The government on Tuesday published more details about its planned energy price cap and it looks as if consumers will benefit more than thought earlier.
Ministers have not only expanded the amount of electricity covered by the price cap but have reduced the maximum price which companies can charge. The plan covers private households and small users such as shops and social organisations.
The new price cap for electricity has been reduced from 70 to 40 cents per kWh including taxes, and the volume increased from 2,400 kWh to 2,900 kWh. Ministers hope this means that people who opted to ditch gas and switched to heat pumps will no longer be disadvantaged.
The gas cap has now been set at €1.45 per m3 including taxes, down five cents on the earlier figure. There is no increase in the amount of gas covered by the cap, which remains 1,200 m3.
The current market price for electricity is around 83 cents per kWh, and for gas €3.66 per m3. ‘This is a big boost for many households in the Netherlands, who were already counting on price increases of several hundred euros per month this winter,’ said Bart Koenraadt from Energievergelijk.nl.
Anti-poverty campaigners and MPs had criticised the earlier version of the plan, saying it would not help people on low incomes living in poorly insulated social housing or poorer families.

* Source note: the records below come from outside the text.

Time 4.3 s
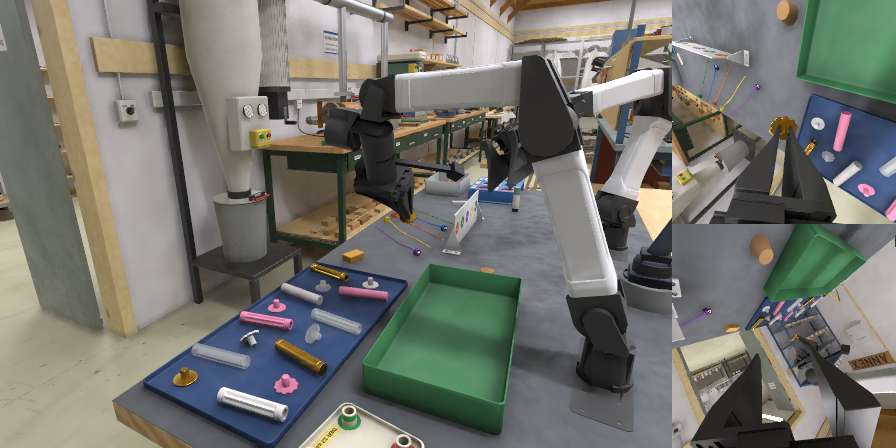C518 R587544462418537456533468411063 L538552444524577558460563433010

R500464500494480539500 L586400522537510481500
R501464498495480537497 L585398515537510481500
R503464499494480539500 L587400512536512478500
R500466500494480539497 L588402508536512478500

Low income households will also be able to apply for an additional €1,300 in help to pay their energy bills next year, ministers said.
The price ceiling will cover 2023 in its entirety and households will be given a €190 per month discount on their bills in November and December 2022.
Compensation for small firms, such as bakers, which have also been hit hard by rising energy prices is still being finalised.
According to broadcaster NOS, the small firm cap will apply to companies in which energy bills account for at least 3% of turnover, to make sure only energy intensive companies benefit.